The election is about to be held and the constitution needs to be considered. Once the Commander-in-Chief of the Defence Services Senior General Min Aung Hlaing has completed his duties and reported to the President, he will have to coordinate with the NDSC and announce the annulment of the ordinance transferring the sovereign power to the Commander-in-Chief of the Defence Services. Then, the question arises whether the State Administration Council (SAC), which was formed during the emergency period, will continue to exist or be dissolved. In addition, if the SAC is dissolved, it is necessary to consider which organization will lead to hold the election.
The State Administration Council (SAC), is a state executive body that was created through the NDSC during the political crisis of 2021. The NDSC, held on February 1, 2021, vested all three branches of power in the Commander-in-Chief of the Armed Forces, Senior General Min Aung Hlaing. The Commander-in-Chief of the Armed Forces, who is authorized to exercise all three branches of power under Sections 417 and 418 (a) of the Constitution, formed the SAC using Article 419. He assumed the position of Chairman of the SAC. Simply put, the NDSC vested power in the Commander-in-Chief of the Armed Forces, who then exercises separate power through an organization called the SAC. In other words, the SAC came into being only because of the Commander-in-Chief of the Armed Forces, and if the Commander-in-Chief of the Armed Forces wishes to dissolve it, it will end. In that case, the promise of SAC Chairman Senior General Min Aung Hlaing, who is also the Commander-in-Chief of the Armed Forces, to hold elections can be seen as an indirect announcement that the organization called SAC will soon be abolished.

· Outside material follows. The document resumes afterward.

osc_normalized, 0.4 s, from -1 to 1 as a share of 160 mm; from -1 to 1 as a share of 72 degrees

Furthermore, if the election is mandatory, Section 426 should be used. If this section is used, the Commander-in-Chief of the Defence Services will no longer have the right to exercise all three branches of state power. Once the Commander-in-Chief of the Defence Services returns the three branches of state power entrusted to him to the NDSC, the SAC that he formed will also be considered to have automatically dissolved. Therefore, the dissolution of the SAC can be seen and heard on the night of July 31 or the morning of August 1. However, the loopholes in the constitution should not be forgotten.
There are certain circumstances where a SAC may not be dissolved. The Council, formed by the Commander-in-Chief of the Armed Forces, can continue to exist even after the Commander-in-Chief of the Armed Forces has handed over all three branches of power, by decision of the NDSC. The NDSC must hold elections within six months of the handover of power under Section 426, and then under Section 429. The exercise of power is also governed by Section 427. Even if Hluttaws are formed through elections, the NDSC has the right to exercise state power until a new President is elected under Section 427 (b), and it has the right to delegate executive and judicial powers from the three branches of power to appropriate individuals and organizations. However, leaving the NDSC in place without abolishing it offers limited options for consideration, as it could lead to undesirable complications.

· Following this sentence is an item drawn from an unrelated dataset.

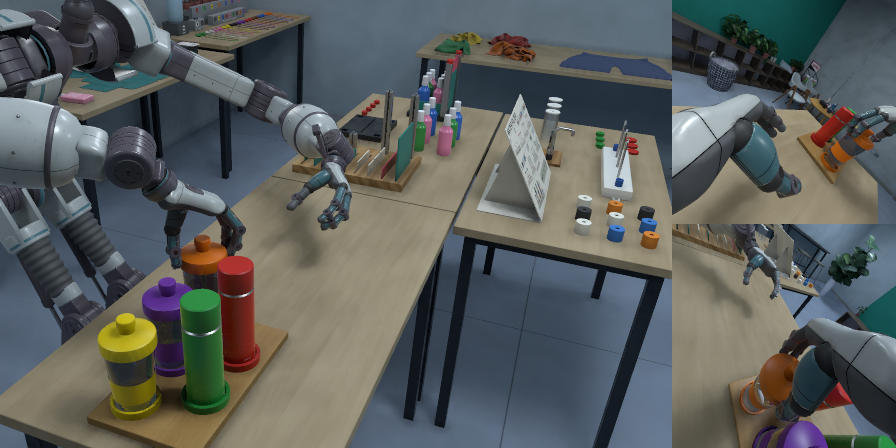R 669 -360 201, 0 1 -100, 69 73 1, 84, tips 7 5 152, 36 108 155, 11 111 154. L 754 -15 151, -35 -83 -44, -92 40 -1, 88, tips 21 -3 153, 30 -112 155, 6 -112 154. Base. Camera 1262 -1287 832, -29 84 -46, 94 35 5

If the SAC is to be dissolved, the NDSC will have to decide which organization will conduct the elections. As the NDSC, the election must be held within the six-month period from August 1, 2025, to January 31, 2026. Although the constitution allows the NDSC to lead and govern, it is certain that a system of delegated administration will still be necessary for ministries and state institutions.
So, the 2008 Constitution has provided guidance. Sections 427(a) and (b) serve as the key provisions. The NDSC must exercise legislative power directly but may delegate executive and judicial powers to appropriate individuals or institutions. Sections 428, 430, and 431 also form the roadmap for governance in the year following the dissolution of the SAC. This raises the question: will a new government be formed to both hold elections and manage the interim administration?
There is an administrative organization here that we might not have noticed. It is the caretaker government that the SAC announced in its gazette on August 1, 2021. There used to be a group called the Management Committee under the SAC, and in a speech on August 1, 2021, Senior General Min Aung Hlaing, chairman of the SAC, announced that this committee would be transformed into a caretaker government. The current administration is the caretaker government, and above it is the SAC.
Above the SAC is the Commander-in-Chief of the Defence Services, who formed it. Above the Commander-in-Chief of the Defence Services, according to the 2008 Constitution, is the President and the NDSC. In a complex political crisis where there is no real President elected by the people through a general election, the NDSC is the highest authority. Therefore, the NDSC is the final decision-maker. If the NDSC confirms that the caretaker government will continue, the current Prime Minister and all members of the Union Cabinet will remain in place. In that case, it would be difficult to consider the need for other governing body or a transitional government to hold elections.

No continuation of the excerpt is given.